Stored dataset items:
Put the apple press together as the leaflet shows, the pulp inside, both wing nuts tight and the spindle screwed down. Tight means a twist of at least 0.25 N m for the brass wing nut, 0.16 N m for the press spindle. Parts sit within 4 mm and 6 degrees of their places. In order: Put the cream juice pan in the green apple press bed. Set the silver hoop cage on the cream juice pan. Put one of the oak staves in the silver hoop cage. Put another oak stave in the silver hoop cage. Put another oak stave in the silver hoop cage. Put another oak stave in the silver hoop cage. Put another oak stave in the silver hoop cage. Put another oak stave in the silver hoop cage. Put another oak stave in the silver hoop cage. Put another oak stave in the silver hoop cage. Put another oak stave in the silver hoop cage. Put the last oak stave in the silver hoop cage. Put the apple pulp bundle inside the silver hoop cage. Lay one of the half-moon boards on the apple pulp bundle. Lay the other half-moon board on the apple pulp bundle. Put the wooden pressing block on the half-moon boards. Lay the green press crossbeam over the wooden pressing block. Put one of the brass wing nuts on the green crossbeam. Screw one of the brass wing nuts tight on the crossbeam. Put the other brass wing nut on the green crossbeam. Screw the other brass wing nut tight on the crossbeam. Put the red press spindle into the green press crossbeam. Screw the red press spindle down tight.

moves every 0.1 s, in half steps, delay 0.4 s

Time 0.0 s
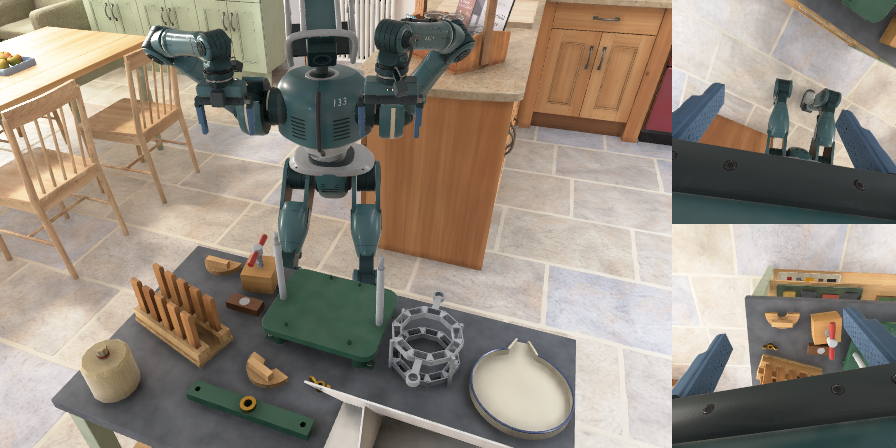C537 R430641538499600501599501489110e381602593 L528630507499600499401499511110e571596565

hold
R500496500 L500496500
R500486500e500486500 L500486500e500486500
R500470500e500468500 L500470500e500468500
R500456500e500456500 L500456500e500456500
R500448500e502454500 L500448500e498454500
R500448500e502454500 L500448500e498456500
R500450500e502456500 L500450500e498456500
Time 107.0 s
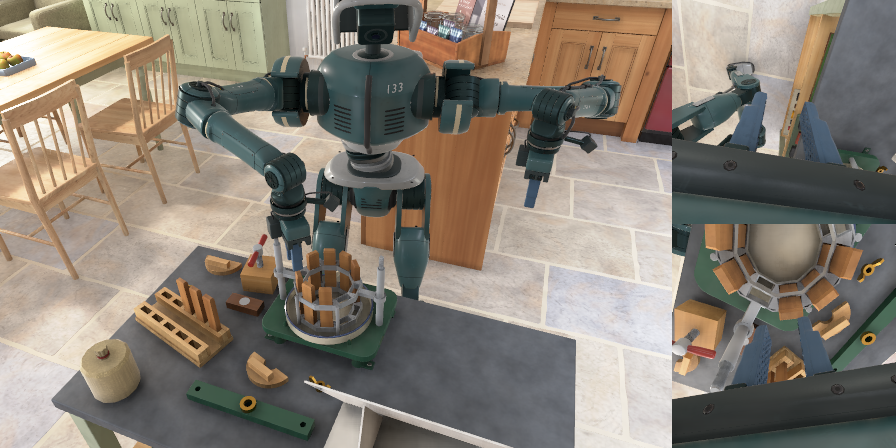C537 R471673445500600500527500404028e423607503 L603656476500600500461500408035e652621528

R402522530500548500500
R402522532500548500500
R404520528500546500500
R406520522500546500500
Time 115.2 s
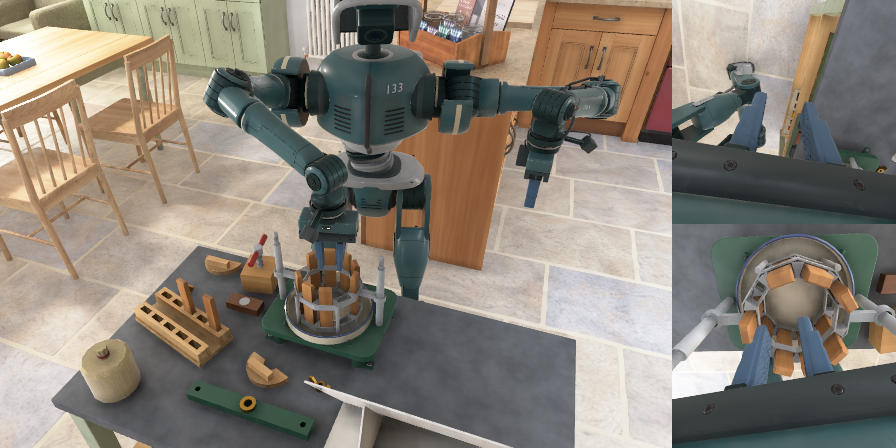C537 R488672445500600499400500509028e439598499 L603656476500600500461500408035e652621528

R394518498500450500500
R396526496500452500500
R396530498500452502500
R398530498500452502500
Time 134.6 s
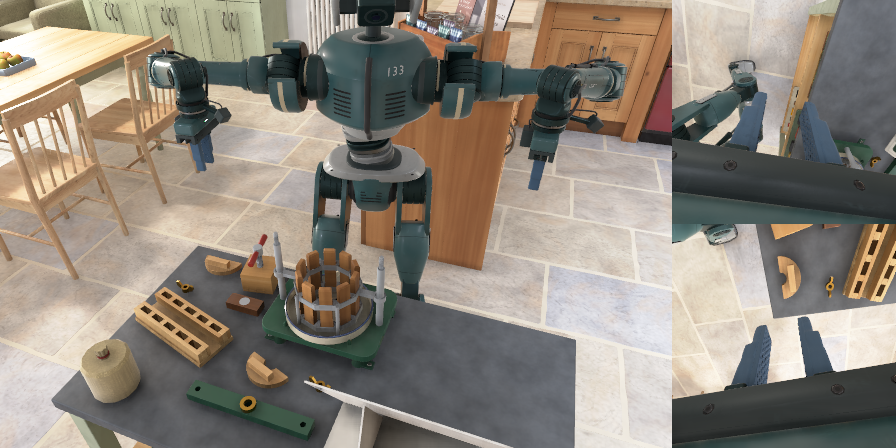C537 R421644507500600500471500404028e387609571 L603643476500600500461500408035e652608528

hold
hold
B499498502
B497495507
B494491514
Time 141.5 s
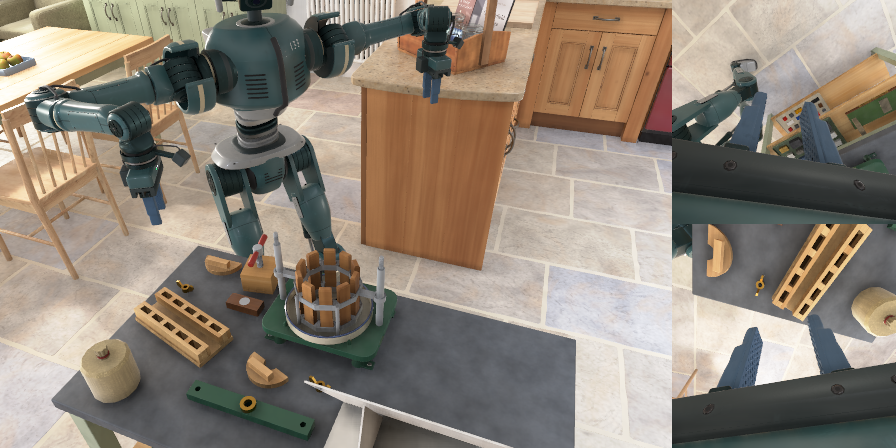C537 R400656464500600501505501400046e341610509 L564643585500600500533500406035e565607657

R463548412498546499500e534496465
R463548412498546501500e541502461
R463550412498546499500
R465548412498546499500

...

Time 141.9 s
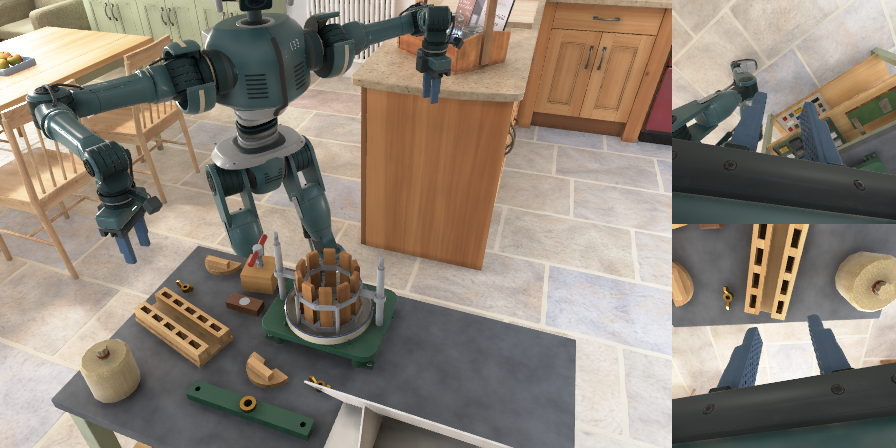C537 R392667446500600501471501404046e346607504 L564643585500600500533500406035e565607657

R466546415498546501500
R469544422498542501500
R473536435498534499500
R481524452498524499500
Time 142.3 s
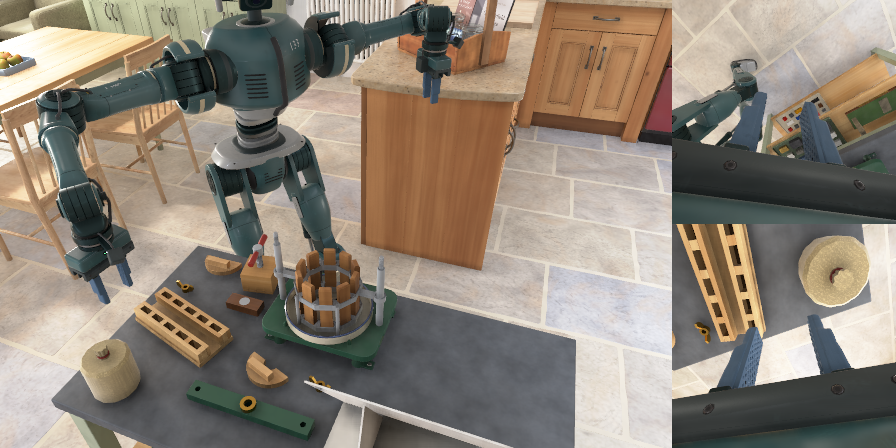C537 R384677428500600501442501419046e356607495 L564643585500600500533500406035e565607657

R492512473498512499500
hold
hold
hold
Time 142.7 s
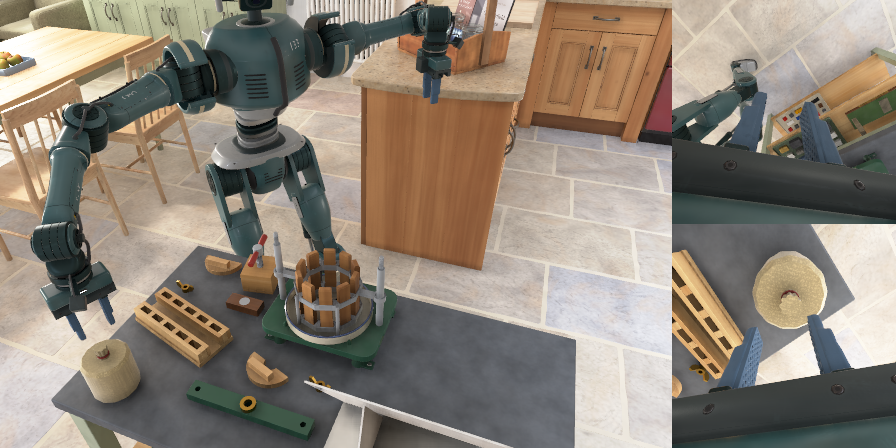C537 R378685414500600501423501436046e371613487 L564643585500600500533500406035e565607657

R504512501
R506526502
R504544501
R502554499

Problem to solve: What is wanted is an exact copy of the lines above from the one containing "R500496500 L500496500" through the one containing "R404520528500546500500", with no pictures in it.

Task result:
R500496500 L500496500
R500486500e500486500 L500486500e500486500
R500470500e500468500 L500470500e500468500
R500456500e500456500 L500456500e500456500
R500448500e502454500 L500448500e498454500
R500448500e502454500 L500448500e498456500
R500450500e502456500 L500450500e498456500
Time 107.0 s
C537 R471673445500600500527500404028e423607503 L603656476500600500461500408035e652621528

R402522530500548500500
R402522532500548500500
R404520528500546500500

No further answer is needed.